Mobilising EU budget in support of stability, convergence and cohesion in the euro area and the EU as a whole
For the next long-term EU budget 2021-2027, the Commission proposed today to create a Reform Support Programme and a European Investment Stabilisation Function.
Both proposals are part of the broader agenda to deepen Europe’s Economic and Monetary Union and make use of the EU budget to strengthen the performance and resilience of our interdependent economies.
The proposals combine the key principles of solidarity and responsibility at all levels and deliver on the commitments made by President Juncker in his 2017 State of the Union Address. They also build on the vision set out in the Five Presidents’ Report of June 2015, the reflection paper of May 2017 and the Commission’s roadmap for deepening Europe’s Economic and Monetary Union from last December with three principles at its core: unity, efficiency and democratic accountability. Today’s proposals will firmly anchor the euro area into the Union’s long-term budget.
The Reform Support Programme will support priority reforms in all EU Member States, with an overall budget of €25 billion.
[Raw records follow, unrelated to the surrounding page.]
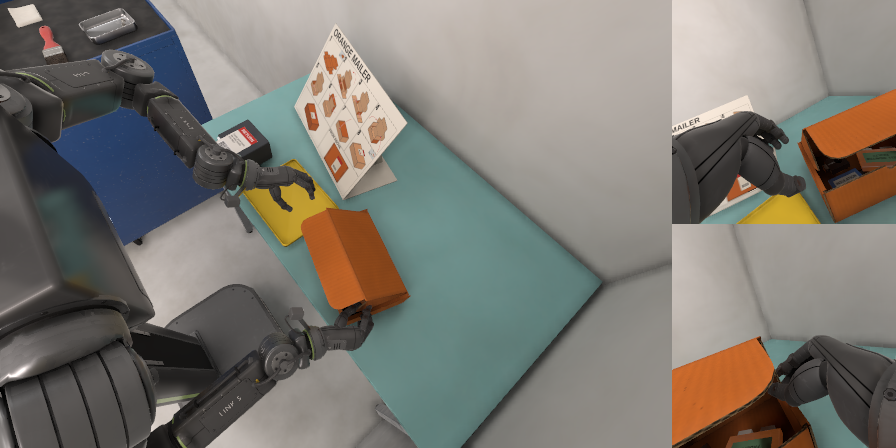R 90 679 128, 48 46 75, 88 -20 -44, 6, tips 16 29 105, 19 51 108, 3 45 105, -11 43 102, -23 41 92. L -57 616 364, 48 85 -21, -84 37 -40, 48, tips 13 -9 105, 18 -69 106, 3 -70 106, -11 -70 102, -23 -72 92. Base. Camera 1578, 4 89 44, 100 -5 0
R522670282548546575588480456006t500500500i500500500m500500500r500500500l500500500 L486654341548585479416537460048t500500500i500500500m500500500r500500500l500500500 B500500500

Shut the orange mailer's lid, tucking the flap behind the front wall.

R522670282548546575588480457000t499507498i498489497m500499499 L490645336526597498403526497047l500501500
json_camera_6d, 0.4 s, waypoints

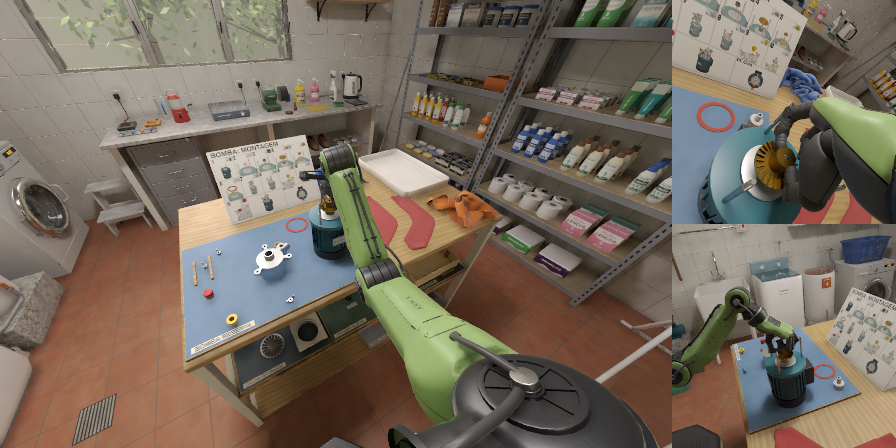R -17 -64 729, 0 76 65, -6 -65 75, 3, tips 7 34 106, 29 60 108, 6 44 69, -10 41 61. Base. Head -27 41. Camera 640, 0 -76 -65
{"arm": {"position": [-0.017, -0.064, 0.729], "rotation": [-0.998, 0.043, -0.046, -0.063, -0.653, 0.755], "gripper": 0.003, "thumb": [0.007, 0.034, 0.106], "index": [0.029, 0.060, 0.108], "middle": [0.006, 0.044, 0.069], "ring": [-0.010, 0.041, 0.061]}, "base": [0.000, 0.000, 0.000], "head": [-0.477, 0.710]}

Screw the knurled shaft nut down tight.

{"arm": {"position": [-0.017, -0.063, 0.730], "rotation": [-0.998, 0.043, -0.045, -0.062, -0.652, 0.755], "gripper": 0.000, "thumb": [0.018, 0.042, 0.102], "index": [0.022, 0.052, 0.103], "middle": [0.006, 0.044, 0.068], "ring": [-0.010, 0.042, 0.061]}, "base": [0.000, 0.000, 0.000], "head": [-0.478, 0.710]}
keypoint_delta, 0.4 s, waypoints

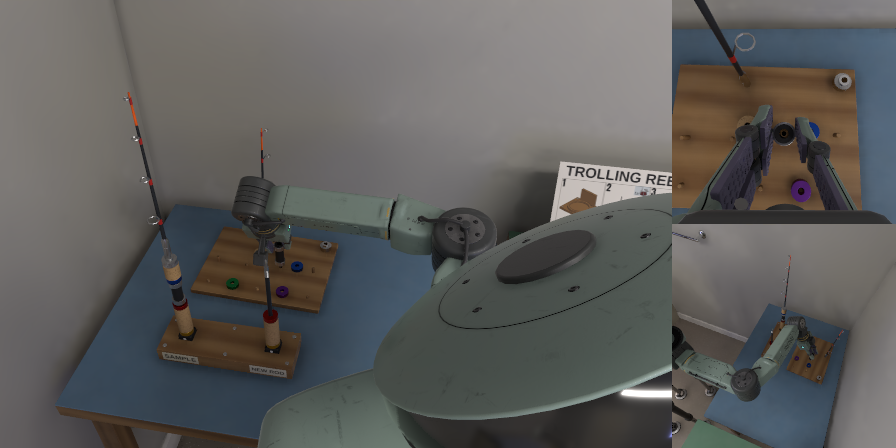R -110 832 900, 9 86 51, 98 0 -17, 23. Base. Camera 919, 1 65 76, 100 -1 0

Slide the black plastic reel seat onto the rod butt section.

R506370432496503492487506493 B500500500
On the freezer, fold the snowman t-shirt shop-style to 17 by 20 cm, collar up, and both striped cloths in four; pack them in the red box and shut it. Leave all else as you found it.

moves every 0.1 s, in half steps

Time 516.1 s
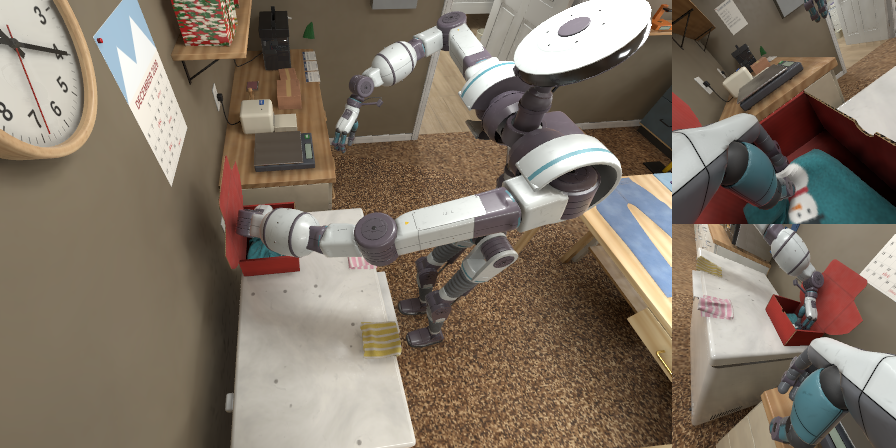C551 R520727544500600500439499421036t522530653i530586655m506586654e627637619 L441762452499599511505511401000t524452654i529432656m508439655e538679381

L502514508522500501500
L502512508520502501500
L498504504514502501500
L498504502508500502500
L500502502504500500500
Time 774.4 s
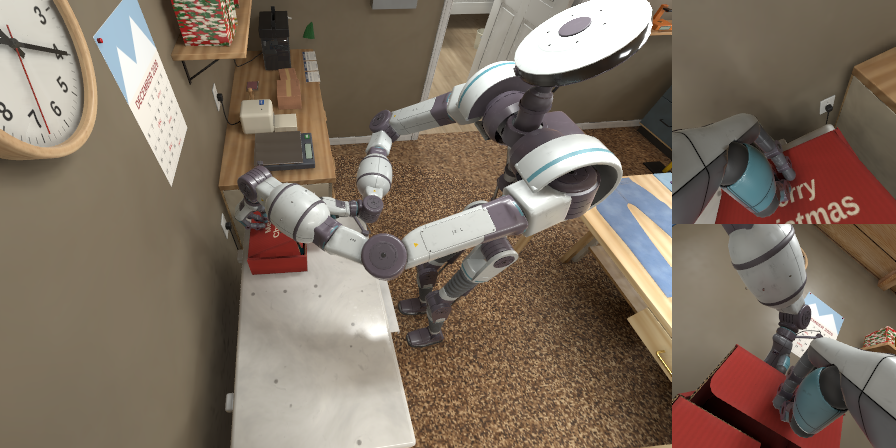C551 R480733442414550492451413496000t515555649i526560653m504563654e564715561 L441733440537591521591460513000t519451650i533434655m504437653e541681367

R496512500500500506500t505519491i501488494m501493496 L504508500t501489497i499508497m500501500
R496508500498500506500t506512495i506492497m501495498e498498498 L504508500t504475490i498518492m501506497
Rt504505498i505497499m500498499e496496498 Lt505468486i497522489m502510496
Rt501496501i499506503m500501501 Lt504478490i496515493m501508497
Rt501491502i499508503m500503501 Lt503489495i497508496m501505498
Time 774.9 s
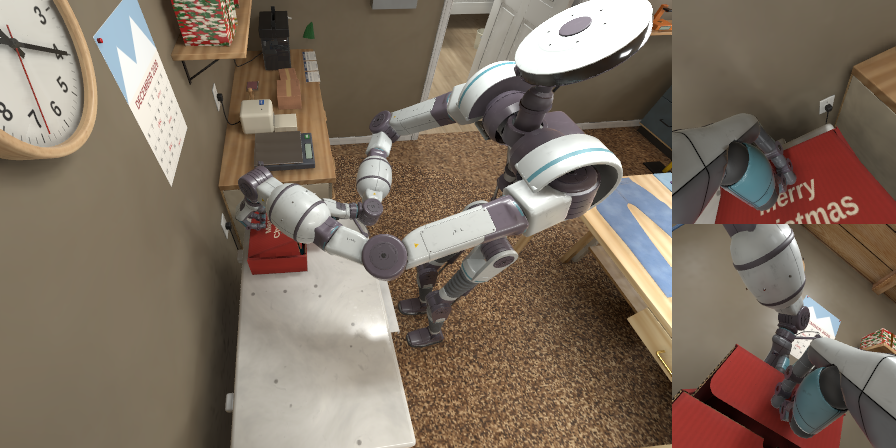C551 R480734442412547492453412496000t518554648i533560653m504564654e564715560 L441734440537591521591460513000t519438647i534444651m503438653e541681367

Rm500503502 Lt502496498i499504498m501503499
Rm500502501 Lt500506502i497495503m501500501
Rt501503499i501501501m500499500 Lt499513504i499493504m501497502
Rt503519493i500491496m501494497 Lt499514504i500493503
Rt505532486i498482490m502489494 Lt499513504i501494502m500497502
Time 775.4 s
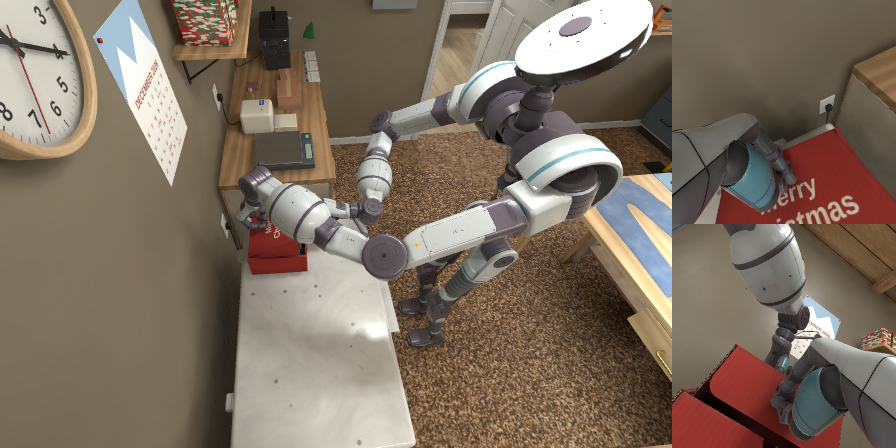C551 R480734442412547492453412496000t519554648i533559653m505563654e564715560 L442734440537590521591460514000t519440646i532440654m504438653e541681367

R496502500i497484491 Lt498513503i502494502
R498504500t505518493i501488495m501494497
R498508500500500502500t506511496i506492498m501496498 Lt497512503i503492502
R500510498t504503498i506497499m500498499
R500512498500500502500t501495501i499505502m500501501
It comprises three elements: a Reform Delivery Tool, to provide financial support for reforms; a Technical Support Instrument, to offer and share technical expertise; and a Convergence Facility, to help Member States on their way to joining the euro.
The Reform Delivery Tool will provide budget support for key reforms identified in the context of the European Semester, with €22 billion available to all Member States.
The aim of the Technical Support Instrument is to help Member States design and implement reforms and to improve their administrative capacity. This builds on the experience of the Structural Reform Support Programme which has supported over 440 reform projects in 24 Member States in recent years. The tool is available to all Member States and has a budget of €0.84 billion.
The Convergence Facility of €2.16 billion will provide dedicated financial and technical support to Member States having made demonstrable steps towards joining the euro. This Facility does not alter the criteria in place for accession to the euro but it will provide practical support to ensure a successful transition towards, and participation into, the euro for those Member States wishing to join.
The European Investment Stabilisation Function will help stabilise public investment levels and facilitate rapid economic recovery in cases of significant economic shocks in Member States of the euro area and those participating in the European Exchange Rate Mechanism (ERM II). This Function will complement the role of existing national automatic stabilisers. Subject to strict criteria of sound macroeconomic and fiscal policies, loans of up to €30 billion can be rapidly mobilised, together with an interest rate subsidy to cover their cost.
This Function will also include a grant component to cover the full costs of the interest. A new Stabilisation Support Fund will be set up in order to collect contributions from Member States equivalent to a share of their monetary income from the assets they hold in exchange of the banknotes they supply (commonly known as “seigniorage”). The revenues of this Fund will be assigned to the EU budget to provide the interest rate subsidies to the eligible Member States. Such an interest rate subsidy is important to make the instrument financially meaningful.